Suzanne Strempek Shea (Creative Nonfiction, Fiction) has chronicled her teen crush on Bobby Orr in an essay included in Idol Talk: Women Writers on the Teenage Infatuations That Changed Their Livesjust out from McFarland and co-edited by faculty member Elizabeth Searle and Stonecoast alum Tamra Wilson, and featuring an introduction by teen idol Peter Noone of Herman’s Hermits. Suzanne also is booking talks she’ll do in late October and early November with Mags Riordan, subject of her book This Is Paradise: An Irish Mother’s Grief, an African Village’s Plight and the Medical Clinic That Brought Fresh Hope to Both. Any organization interested in hosting the two for a program detailing the latest work by the Billy Riordan Memorial Clinic in Malawi, which Riordan founded 14 years ago in memory of her late son in an area that previously had one doctor for 800,000 people, should contact Suzanne at sess7@comcast.net. Suzanne’s literary events in the next few months:

  • October 2nd, 7:00 p.m — Celebrating Elisabeth Wilkins Lombardo of Stonecoast’s inaugural class and the launch of her novelThe Afterlife of Kenzaburo Tsuruda,at Print: A Bookstore, in Portland, ME.
  • October 4th, 11th, 18th, and 25th — Leading Four Thursdays of Writing, nights of writing and discussions aimed at starting or restoring a solid writing habit, at Bay Path University, Longmeadow, MA.
  • October 14th — Emceeing Bay Path University’s Writers’ Day, at the university’s Ryan Center in East Longmeadow, MA. Speakers will be Jonathan Green, Karol Jackowski, Lisa Romeo, Sophfronia Scott, and Suzanne.
  • October 16th, 6:30 p.m. — Introducing SexMoneyMurder author Jonathan Green for his talk at Bay Path University’s Hatch Library in Longmeadow, MA.
  • November 3rd, 2:00 p.m. — Speaking at Worcester (MA) Public Library
  • November 15th — Reading with Elizabeth Searle, co-editor, and other contributors to Idol Talk: Women Writers on the Teenage Infatuations That Changed Their Lives, at Women’s Lunch Place, Boston

REQUESTS for ACTION

“Surely this time is unprecedented in U.S. history,” writes Rick Bass. “Sometimes we don’t realize when we are living in history—which is always—but for it to be so obvious to us now that we are, it’s hard not to imagine what people will think, looking back at this time. And what an amazing opportunity to be taking our education in Maine, working in Maine, living in Maine, part or all of the year. If you haven’t yet taken the opportunity to contact Senator Susan Collins yet with regard to Trump’s Supreme Court nomination, and to express outrage to all Republican Senators who seem to be falling over themselves to ‘plow through’ with the Kavanaugh nomination before any more assault and misconduct and scandal is uncovered, please do. Senator Collins’ contact info is: https://www.collins.senate.gov/contact/  Your letters—as citizens/residents/employees of Maine—are priceless, in these circumstances. This is one of the last tattered threads of democracy that remains, for now, wherein your letter to Sen. Collins will have disproportionate power. Please use it while you can.”

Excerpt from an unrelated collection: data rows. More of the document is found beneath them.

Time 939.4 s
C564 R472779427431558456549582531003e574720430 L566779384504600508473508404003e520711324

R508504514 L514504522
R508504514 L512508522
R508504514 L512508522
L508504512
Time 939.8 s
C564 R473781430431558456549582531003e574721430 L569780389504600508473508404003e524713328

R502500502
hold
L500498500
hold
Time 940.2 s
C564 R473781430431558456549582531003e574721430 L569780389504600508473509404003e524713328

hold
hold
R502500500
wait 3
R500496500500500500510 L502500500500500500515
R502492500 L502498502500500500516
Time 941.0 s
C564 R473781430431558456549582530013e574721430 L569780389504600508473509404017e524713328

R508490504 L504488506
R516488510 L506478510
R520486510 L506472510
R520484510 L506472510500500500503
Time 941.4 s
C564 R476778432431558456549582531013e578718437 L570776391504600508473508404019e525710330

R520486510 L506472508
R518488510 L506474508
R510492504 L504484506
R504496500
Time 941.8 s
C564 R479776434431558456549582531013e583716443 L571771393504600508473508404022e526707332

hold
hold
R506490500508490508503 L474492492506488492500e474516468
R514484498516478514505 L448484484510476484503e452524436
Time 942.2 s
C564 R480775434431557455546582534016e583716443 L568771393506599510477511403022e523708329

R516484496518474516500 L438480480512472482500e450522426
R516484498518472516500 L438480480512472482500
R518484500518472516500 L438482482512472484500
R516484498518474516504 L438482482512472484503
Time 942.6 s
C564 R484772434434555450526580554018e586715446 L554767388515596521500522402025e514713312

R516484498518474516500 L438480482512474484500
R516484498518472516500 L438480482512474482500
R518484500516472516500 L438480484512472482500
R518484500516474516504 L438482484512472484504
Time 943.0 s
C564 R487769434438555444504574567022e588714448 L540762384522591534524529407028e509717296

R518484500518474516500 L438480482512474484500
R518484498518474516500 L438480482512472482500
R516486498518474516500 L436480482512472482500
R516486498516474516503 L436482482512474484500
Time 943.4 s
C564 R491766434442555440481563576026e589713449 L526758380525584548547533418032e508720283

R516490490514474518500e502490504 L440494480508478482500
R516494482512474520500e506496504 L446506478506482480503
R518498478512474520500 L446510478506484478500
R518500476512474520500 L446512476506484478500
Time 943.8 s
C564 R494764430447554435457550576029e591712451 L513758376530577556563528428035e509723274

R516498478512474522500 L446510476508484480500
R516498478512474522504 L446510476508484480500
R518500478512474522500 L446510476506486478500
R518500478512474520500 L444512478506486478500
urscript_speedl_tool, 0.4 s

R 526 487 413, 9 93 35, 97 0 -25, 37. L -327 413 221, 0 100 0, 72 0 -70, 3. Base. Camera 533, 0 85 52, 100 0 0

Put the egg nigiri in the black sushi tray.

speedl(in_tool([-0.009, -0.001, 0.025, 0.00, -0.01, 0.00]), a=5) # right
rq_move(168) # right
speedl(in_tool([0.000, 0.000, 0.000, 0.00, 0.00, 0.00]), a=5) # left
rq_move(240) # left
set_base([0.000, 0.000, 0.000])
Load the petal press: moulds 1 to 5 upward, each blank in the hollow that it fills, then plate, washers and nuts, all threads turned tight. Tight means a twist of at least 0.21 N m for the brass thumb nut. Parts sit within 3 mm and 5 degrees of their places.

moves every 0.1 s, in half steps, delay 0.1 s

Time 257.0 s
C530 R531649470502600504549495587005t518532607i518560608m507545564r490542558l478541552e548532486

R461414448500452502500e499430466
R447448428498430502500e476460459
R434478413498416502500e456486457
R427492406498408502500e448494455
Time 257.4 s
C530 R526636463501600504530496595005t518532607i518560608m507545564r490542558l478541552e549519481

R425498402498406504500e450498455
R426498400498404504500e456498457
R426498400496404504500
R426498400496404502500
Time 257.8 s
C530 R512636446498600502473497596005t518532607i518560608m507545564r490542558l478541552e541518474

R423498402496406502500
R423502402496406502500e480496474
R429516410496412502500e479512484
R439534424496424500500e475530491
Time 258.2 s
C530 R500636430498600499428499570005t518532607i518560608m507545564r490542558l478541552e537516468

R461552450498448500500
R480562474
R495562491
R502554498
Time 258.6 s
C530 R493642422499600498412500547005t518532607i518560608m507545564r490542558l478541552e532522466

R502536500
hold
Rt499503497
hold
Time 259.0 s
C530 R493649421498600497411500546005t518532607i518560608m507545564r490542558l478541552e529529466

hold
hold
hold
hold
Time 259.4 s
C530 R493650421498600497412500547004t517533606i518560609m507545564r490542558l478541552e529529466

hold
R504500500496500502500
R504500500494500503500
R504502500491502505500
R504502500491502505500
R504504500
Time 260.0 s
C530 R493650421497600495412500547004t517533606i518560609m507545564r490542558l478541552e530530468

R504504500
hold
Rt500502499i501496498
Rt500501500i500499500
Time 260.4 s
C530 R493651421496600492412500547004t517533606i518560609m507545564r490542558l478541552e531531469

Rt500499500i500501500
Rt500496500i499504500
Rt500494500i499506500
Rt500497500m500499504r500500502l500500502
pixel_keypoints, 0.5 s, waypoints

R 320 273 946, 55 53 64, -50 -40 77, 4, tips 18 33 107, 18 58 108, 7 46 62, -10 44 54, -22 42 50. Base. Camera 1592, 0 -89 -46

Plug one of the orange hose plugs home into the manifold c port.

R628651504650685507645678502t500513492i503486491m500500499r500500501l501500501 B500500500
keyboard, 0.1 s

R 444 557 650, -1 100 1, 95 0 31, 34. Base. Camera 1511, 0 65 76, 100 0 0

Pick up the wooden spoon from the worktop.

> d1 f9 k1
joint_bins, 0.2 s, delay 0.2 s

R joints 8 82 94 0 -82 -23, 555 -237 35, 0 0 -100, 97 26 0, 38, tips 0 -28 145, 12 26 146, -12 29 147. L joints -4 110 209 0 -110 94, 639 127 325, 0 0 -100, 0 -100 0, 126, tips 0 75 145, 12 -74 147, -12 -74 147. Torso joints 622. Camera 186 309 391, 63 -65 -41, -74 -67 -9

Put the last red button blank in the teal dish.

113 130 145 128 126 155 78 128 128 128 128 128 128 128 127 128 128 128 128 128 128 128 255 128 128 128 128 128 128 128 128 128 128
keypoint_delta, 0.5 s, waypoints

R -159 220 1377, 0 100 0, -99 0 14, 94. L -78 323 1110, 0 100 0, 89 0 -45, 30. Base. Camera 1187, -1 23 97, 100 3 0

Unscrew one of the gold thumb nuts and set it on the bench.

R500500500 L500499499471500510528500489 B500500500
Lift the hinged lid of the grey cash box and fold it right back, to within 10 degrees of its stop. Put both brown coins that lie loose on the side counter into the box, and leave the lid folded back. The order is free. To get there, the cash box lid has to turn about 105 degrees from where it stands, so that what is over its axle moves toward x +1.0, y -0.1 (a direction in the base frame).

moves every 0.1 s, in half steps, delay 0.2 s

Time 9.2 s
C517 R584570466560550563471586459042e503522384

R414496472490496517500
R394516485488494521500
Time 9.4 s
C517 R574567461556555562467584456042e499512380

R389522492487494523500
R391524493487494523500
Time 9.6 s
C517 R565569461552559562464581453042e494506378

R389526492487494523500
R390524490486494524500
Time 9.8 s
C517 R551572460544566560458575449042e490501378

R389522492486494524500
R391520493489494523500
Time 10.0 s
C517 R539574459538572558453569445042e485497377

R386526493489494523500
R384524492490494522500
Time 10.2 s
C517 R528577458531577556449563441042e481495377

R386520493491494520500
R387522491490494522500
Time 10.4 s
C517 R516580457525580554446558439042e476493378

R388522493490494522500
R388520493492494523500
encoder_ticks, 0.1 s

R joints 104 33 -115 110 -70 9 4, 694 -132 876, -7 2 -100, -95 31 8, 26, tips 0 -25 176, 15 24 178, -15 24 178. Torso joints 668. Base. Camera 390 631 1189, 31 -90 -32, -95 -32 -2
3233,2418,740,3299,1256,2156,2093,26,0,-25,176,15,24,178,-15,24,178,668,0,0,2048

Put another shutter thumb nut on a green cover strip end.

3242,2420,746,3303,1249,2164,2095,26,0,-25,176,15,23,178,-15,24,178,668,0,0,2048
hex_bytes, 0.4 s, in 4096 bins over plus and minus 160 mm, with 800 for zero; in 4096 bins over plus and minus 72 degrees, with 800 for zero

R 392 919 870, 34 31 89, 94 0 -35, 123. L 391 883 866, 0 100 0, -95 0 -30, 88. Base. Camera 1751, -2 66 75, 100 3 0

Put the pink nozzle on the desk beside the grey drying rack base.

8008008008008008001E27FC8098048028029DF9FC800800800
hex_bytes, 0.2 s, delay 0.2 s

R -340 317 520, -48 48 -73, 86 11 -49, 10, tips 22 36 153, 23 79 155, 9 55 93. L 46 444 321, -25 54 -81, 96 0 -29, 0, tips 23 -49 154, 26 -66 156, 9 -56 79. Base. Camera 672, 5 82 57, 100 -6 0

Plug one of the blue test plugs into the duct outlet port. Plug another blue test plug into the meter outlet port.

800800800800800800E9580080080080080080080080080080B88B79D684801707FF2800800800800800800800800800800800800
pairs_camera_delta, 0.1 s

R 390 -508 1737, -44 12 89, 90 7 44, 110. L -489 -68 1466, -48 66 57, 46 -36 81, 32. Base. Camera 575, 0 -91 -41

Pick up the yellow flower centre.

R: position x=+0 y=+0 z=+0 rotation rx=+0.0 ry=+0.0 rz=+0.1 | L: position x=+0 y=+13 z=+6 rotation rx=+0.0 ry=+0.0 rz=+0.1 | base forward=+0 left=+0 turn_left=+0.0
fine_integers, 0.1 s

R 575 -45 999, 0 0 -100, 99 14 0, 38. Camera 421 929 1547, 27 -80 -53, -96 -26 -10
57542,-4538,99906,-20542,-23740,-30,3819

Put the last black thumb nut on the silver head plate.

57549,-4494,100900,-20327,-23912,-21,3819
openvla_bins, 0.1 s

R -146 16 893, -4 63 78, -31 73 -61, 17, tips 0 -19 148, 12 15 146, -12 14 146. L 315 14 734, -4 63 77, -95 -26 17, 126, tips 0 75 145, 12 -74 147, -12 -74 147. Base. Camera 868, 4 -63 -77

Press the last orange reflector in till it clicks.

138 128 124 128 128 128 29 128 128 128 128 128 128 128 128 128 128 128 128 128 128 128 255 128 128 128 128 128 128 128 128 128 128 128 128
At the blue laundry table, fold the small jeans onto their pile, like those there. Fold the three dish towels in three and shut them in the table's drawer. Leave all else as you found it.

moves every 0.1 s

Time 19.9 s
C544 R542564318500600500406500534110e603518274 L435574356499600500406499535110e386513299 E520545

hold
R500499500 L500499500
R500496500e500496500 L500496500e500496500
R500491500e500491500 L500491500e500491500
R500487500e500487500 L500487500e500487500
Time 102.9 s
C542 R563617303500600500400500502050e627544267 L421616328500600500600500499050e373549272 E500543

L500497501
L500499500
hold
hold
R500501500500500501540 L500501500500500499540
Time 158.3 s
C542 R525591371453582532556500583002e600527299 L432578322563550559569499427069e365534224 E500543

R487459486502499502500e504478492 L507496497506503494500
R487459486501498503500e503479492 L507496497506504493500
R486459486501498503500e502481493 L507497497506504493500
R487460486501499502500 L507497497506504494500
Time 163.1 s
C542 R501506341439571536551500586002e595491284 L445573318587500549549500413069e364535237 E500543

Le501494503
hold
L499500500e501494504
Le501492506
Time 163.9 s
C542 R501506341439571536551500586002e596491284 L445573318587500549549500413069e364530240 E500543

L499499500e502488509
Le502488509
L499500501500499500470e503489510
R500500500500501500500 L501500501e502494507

Bass is also fighting a local battle in Montana, for the protection of public lands—another of the trappings of democracy, like free speech—and asks those correspondents who contact Senator Collins to also consider putting in a word for his beloved Yaak Valley, where an international thru-hiker trail threatens the most endangered population of grizzly bears in Montana. “Send a copy please to Sen. Collins, Senator Jon Tester of Montana, and a copy to the Yaak Valley Forest Council as well.” Bass’s struggles to fight the international thru-trail—“a human highway through the bears’ last designated core habitat”—was recently profiled in a New Yorker podcast by Scott Carrier. Other information about the movement to re-route the trail in order to protect grizzlies (and hikers) can be found on the website. “Your letter doesn’t have to be fancy or complicated,” he says. “Just carry the message that any trail re-route needs to avoid all designated core grizzly habitat. THANK YOU!” He says he is even willing to waive the adverb rule in a special dispensation of gratitude. That’s how desperate it is.